The construction of an index system for measuring photography teaching literacy in universities based on grey correlation analysis in cross-cultural teaching
This paper proposes a model of photography teaching literacy based on cross-cultural teaching by designing and implementing a photography curriculum based on “recording the fading colors of Suzhou” and combining it with cross-cultural teaching. Then, we set the gray correlation factor series, transformed the gray correlation factor series into a dimensionless pure quantity through mathematical transformation, calculated the correlation coefficients between the comparison series and the reference series, and applied the gray correlation analysis to analyze the intercultural photography teaching literacy index system.
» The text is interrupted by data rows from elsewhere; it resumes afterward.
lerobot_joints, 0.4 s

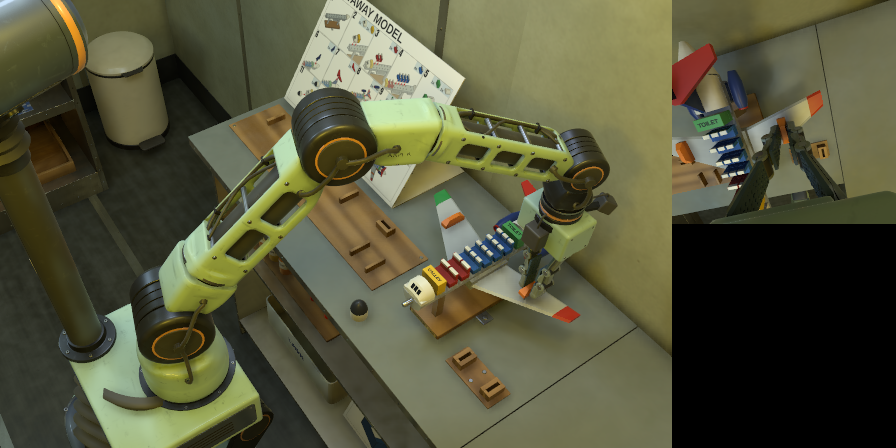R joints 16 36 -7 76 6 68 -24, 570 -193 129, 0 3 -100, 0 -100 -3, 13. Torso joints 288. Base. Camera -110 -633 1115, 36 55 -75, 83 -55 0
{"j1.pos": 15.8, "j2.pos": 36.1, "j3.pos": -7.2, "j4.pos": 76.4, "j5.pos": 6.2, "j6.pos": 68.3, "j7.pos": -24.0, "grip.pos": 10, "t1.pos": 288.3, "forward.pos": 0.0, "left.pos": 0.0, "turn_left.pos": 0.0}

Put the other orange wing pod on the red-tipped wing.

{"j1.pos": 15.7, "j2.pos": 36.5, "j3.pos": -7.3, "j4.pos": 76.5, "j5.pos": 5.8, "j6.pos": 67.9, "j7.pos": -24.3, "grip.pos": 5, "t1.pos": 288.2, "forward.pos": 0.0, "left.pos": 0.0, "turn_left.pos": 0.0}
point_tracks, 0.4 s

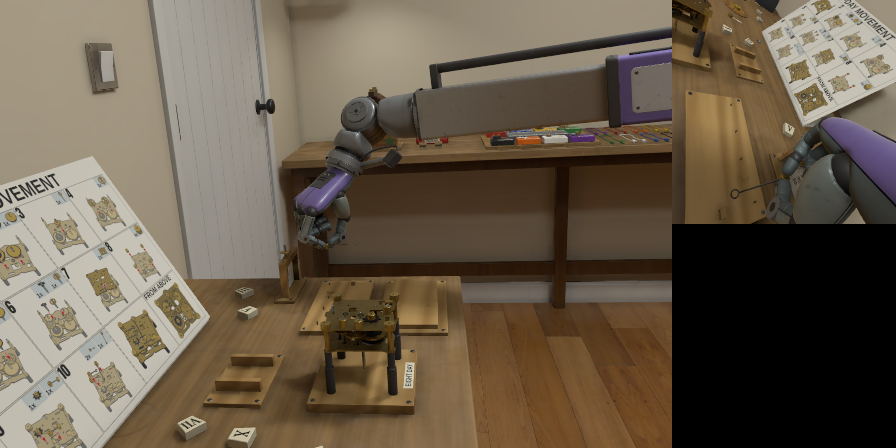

The results showed that teachers of different genders showed significant differences in intercultural photography teaching ability (F=2.774, p=0007<0.05) and no significant differences in intercultural photography teaching knowledge and intercultural photography teaching emotion. In terms of correlation, the correlation coefficient between research hard work and autonomous cooperation was 0.523 (**), and its correlation exists, indicating that teachers in colleges and universities at the prefecture level have a stronger awareness of the degree of correlation between research spirit and teaching spirit than those in colleges and universities at the county level. This study explores the good relationship between research literacy and photography teaching literacy so that it can be adapted to the development of teachers and students in the context of the new curriculum.